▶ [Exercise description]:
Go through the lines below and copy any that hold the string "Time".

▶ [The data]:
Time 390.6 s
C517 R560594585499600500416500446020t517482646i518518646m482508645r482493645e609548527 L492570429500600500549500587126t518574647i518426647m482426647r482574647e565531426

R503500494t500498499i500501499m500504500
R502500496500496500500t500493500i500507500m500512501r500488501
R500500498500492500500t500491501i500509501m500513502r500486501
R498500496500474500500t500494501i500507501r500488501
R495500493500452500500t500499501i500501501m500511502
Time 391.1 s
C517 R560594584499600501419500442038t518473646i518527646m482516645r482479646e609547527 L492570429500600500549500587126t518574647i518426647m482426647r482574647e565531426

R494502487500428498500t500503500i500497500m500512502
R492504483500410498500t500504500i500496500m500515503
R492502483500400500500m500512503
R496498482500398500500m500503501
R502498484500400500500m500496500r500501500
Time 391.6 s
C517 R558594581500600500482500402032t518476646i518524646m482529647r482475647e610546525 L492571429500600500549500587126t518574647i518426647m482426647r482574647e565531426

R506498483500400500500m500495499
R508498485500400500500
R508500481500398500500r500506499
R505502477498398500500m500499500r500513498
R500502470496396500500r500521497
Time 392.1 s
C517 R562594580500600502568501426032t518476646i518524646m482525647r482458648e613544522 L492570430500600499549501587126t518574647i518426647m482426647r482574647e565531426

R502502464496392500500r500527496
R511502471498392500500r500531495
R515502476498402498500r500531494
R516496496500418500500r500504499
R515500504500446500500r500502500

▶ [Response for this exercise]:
Time 390.6 s
Time 391.1 s
Time 391.6 s
Time 392.1 s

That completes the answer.